Strange reconstruction failures in heterogeneous refinement

DanielAsarnow · May 31, 2022, 1:03am

I’m seeing some strange reconstruction failures in heterogeneous refinement. It seems to happen when I use some ab initio reconstruction volumes and some other heterogeneous refinment volumes together as the initial references.

The final iteration has results like these:

At a precedeing iteration, it seems the reconstructions have failed:

Before that one, everything looks normal. All the classes are populated. I’m still doing some tests to check but seems like it might be caused by using hard classification and different sized initial references. Will update.

Update

Seems to happen if the references are mixed from ab initio and heterogeneous refinement, and force hard classification is on. Using a previous homogeneous refinement and the ab initio classes seems to work. Different sized references + hard classification triggers it.

wtempel · May 31, 2022, 6:25pm

Assuming you are referring to the box sizes of the input references:

How many input references are there?
What are their box sizes?
What is the Refinement box size (Voxels) of the Heterogeneous Refinement job?
Does a clone of the Heterogeneous Refinement job with Force hard classification turned off behave “normally”?

DanielAsarnow · May 31, 2022, 9:16pm

Example 1 (cryoSPARC 4 beta current patch)

4 references (Het. ref, 3x ab initio)
128 vx, 64 vx, 64 vx, 64 vx
128 vx (data is 96 px)
Yes

Example 2

5 references (Het. ref, 4x ab initio)
128 vx, 64 vx, 64 vx, 64 vx, 64 vx
192 vx (data is 192 px)
Yes

Example 3 (Different dataset, cryoSPARC 3.3.1)

3 references (Homo. ref, 2x ab initio)
288 vx, 64 vx, 64 vx
144 vx (data is 288 px)
Yes

vperetroukhin · June 1, 2022, 2:27pm

@DanielAsarnow we’re working on reproducing this internally!
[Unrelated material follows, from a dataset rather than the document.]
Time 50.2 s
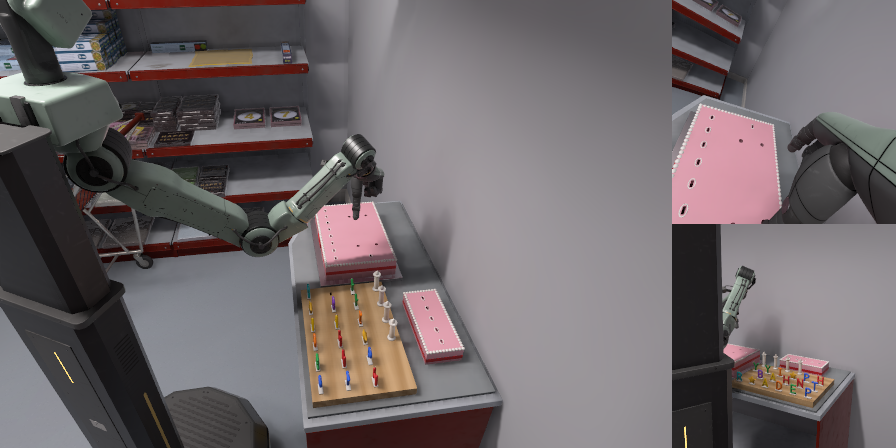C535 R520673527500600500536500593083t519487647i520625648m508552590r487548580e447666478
Out of curiosity, is hard classification something you find useful in the hetero refine job?

DanielAsarnow · June 1, 2022, 7:20pm

I actually just started trying it. I usually use 4x Fourier cropped particles for 2D classification, discarding just the most obviously bad classes, and then a Het. refine using 1 good reference and several bad references to remove junk that isn’t really the particle. The bad references are usually a mix of finished ab initio volumes (that look like hole edges or empty micelles) and random-ish volumes with compact support made by starting and immediately killing an ab initio job. This “garbage collection” approach is actually very effective at removing non-particles from most datasets, and doesn’t require much thought or manual inspection. It’s sort of conceptually similar to phase-randomized classification. One of my friends suggested hard classification might make sense with this strategy, so that the junk doesn’t affect the good class reconstruction and the bad classes don’t take on features of the real particle.

olibclarke · June 1, 2022, 9:41pm

I just tried this and I see the same thing - all classes go to featureless balls, whereas classification proceeds fine with “force hard classification” off, or if all input classes have been resampled to the same box size.

posertinlab · June 2, 2022, 10:25pm

To add to this (admittedly somewhat off-topic) discussion, I have also found hard classification very helpful when I have one domain that is consistently of very high quality and another which is unstable/unstructured/flexible.

I find that without hard classification, I end up with maps which all look the same — I assume since particles are contributing more-or-less equally to all classes given the large consistent domain.

However, with hard classification, I get classes that have varying quality in the less-structured domain, which I can then use for further refinement/classification.

CryoEM1 · June 3, 2022, 10:49pm

Whats a guy gotta do to become beta4 tester

DanielAsarnow · June 15, 2022, 6:08pm

I can also reproduce this error with all same-size volumes. I used volumes from 2 homo. refine jobs with the same size boxes, set the reconstruction size to 288 voxels (same as the input maps), and turned hard classification on. A clone of the job with the reconstruction size set to 144 vx completed normally.